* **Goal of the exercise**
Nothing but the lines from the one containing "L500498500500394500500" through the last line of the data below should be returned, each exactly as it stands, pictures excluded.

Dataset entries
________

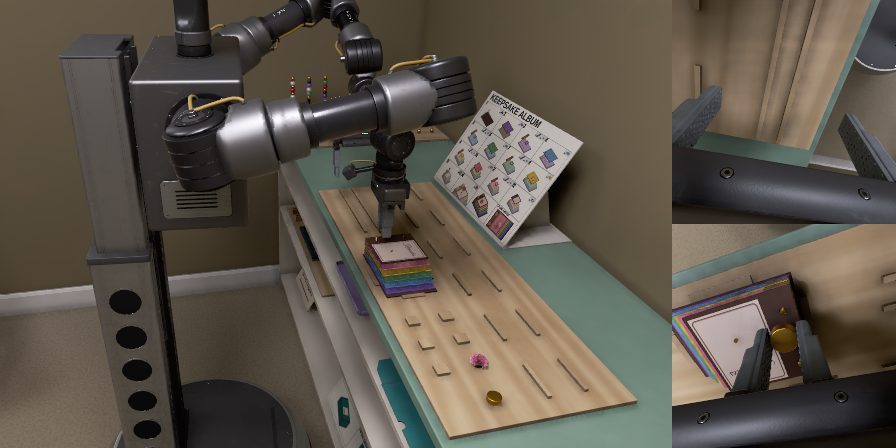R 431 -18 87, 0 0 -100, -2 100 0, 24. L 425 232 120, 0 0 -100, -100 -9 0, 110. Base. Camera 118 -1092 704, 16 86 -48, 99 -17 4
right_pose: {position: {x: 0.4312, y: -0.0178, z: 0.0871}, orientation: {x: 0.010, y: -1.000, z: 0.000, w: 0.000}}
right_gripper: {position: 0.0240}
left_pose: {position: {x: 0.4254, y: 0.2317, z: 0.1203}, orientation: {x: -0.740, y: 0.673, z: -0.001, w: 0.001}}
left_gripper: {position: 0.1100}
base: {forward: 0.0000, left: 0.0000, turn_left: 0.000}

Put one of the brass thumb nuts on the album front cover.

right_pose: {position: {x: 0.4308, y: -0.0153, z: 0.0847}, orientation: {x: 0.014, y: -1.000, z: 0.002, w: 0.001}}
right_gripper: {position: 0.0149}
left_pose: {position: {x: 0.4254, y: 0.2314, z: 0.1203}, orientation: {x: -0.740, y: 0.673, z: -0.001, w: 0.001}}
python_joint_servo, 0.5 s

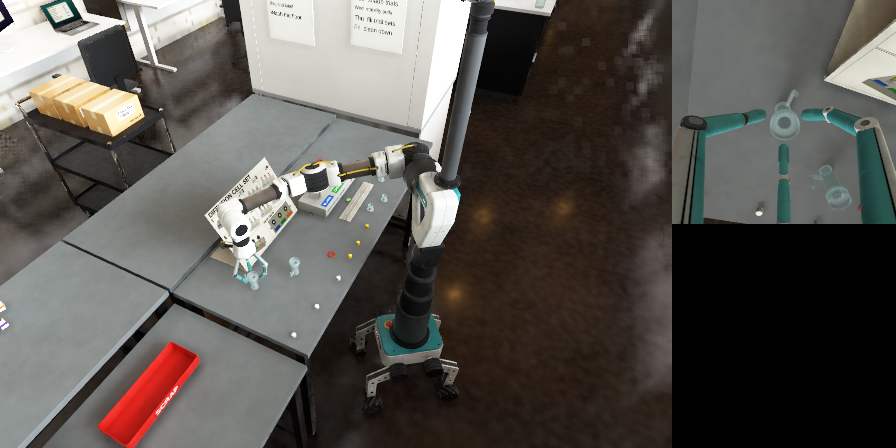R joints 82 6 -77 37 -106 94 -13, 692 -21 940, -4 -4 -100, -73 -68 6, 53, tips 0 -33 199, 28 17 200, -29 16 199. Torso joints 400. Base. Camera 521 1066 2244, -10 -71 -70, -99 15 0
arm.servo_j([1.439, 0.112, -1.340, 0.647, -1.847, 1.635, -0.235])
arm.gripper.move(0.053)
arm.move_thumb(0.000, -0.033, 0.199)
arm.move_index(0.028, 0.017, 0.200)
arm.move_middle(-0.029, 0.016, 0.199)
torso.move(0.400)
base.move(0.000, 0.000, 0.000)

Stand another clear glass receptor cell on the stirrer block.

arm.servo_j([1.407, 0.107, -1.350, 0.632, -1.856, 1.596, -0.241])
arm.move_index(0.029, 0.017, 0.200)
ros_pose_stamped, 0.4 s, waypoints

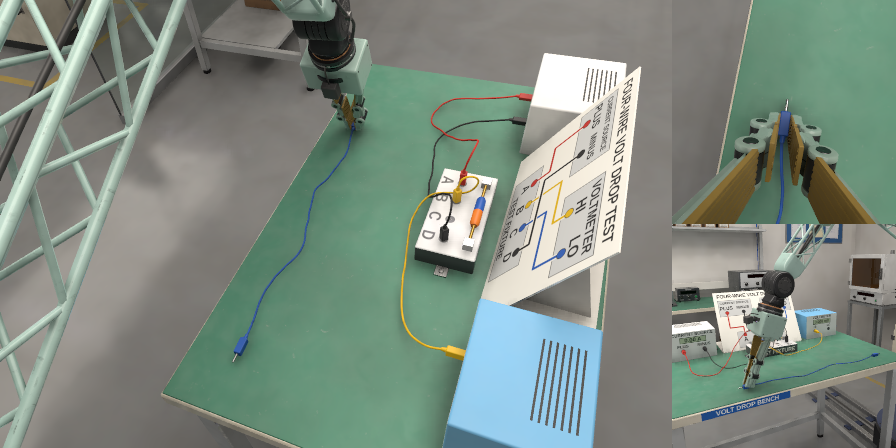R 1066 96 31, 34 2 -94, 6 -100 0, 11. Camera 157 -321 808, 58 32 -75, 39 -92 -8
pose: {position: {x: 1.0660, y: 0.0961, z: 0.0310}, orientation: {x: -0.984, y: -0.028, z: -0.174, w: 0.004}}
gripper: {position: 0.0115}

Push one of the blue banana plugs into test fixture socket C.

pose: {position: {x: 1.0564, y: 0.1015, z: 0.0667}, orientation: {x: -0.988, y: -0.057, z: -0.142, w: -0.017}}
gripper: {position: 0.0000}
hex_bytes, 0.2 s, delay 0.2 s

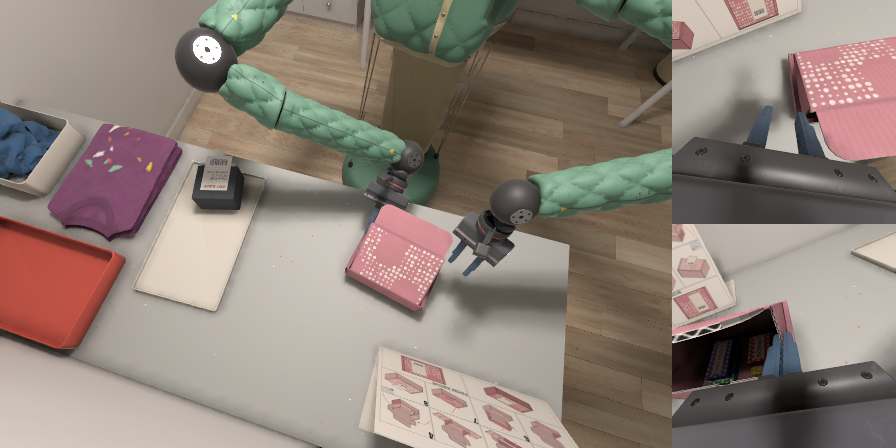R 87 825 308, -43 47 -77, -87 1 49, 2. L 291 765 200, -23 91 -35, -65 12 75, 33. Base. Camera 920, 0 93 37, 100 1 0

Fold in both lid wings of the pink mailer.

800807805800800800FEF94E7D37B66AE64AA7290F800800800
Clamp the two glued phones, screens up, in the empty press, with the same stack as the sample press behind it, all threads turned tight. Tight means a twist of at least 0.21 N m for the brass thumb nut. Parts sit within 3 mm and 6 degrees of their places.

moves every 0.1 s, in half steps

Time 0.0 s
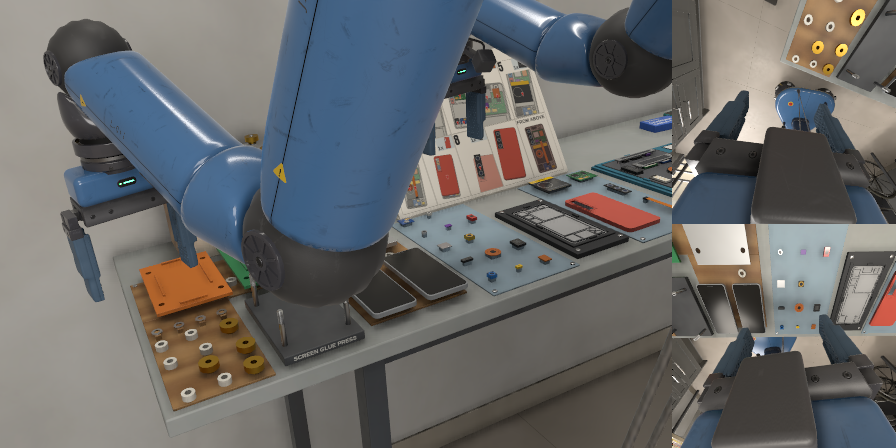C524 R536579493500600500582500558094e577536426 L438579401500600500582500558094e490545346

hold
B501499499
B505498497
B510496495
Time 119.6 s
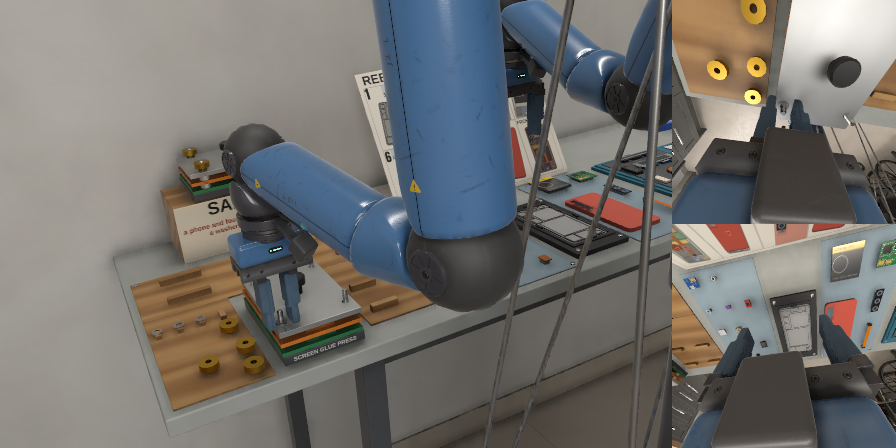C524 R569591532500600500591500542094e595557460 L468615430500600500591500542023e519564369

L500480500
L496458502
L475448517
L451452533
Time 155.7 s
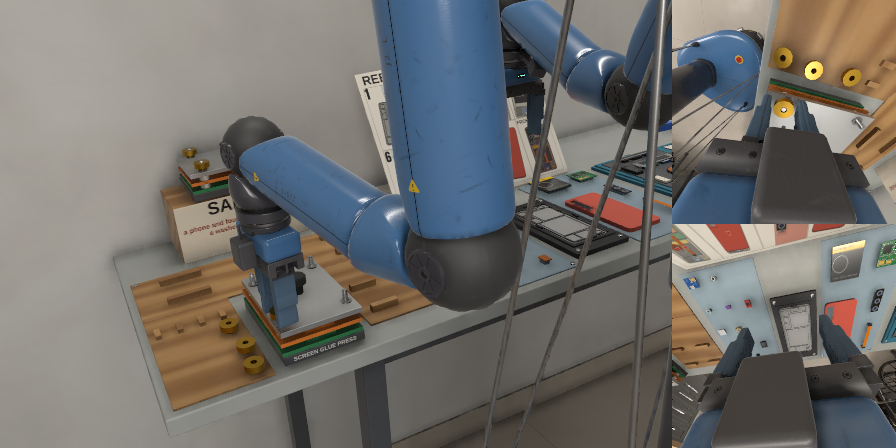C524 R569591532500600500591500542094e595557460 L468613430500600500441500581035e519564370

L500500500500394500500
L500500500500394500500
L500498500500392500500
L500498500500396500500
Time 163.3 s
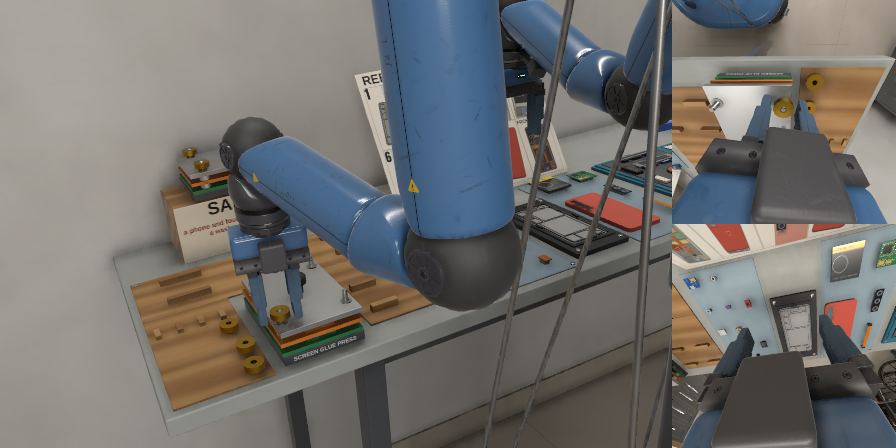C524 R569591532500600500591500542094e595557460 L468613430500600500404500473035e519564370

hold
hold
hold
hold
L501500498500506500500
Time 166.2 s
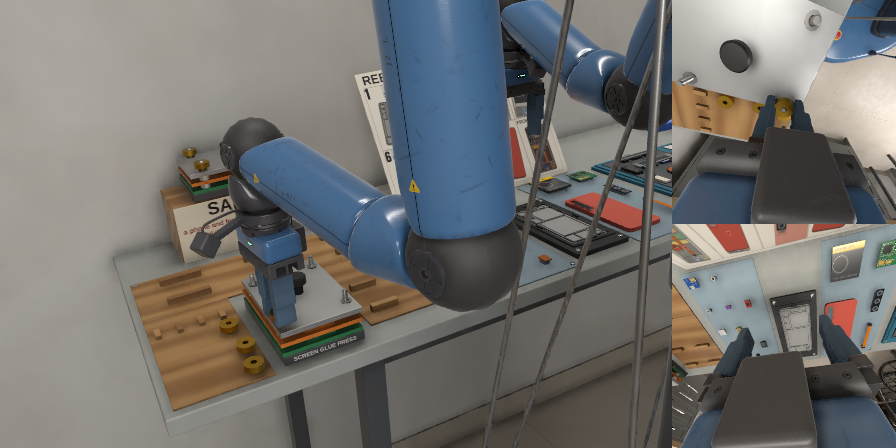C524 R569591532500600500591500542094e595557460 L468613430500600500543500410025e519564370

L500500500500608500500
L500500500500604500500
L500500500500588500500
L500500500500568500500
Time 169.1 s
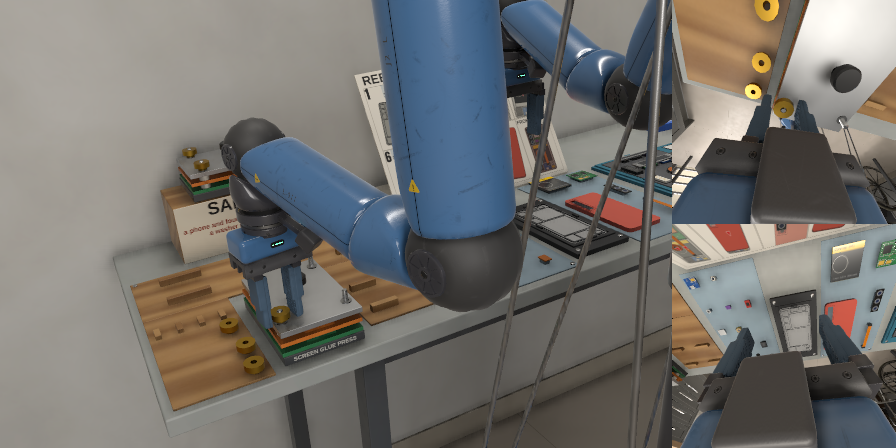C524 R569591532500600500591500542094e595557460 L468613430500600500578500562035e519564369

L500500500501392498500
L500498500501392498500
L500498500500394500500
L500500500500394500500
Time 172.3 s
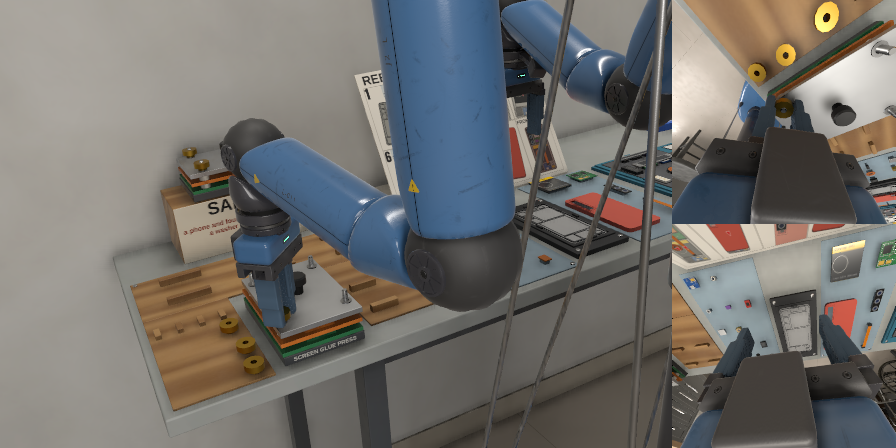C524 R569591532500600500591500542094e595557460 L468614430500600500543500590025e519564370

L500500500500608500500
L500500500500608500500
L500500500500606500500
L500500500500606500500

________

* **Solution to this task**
L500498500500394500500
L500500500500394500500
Time 172.3 s
C524 R569591532500600500591500542094e595557460 L468614430500600500543500590025e519564370

L500500500500608500500
L500500500500608500500
L500500500500606500500
L500500500500606500500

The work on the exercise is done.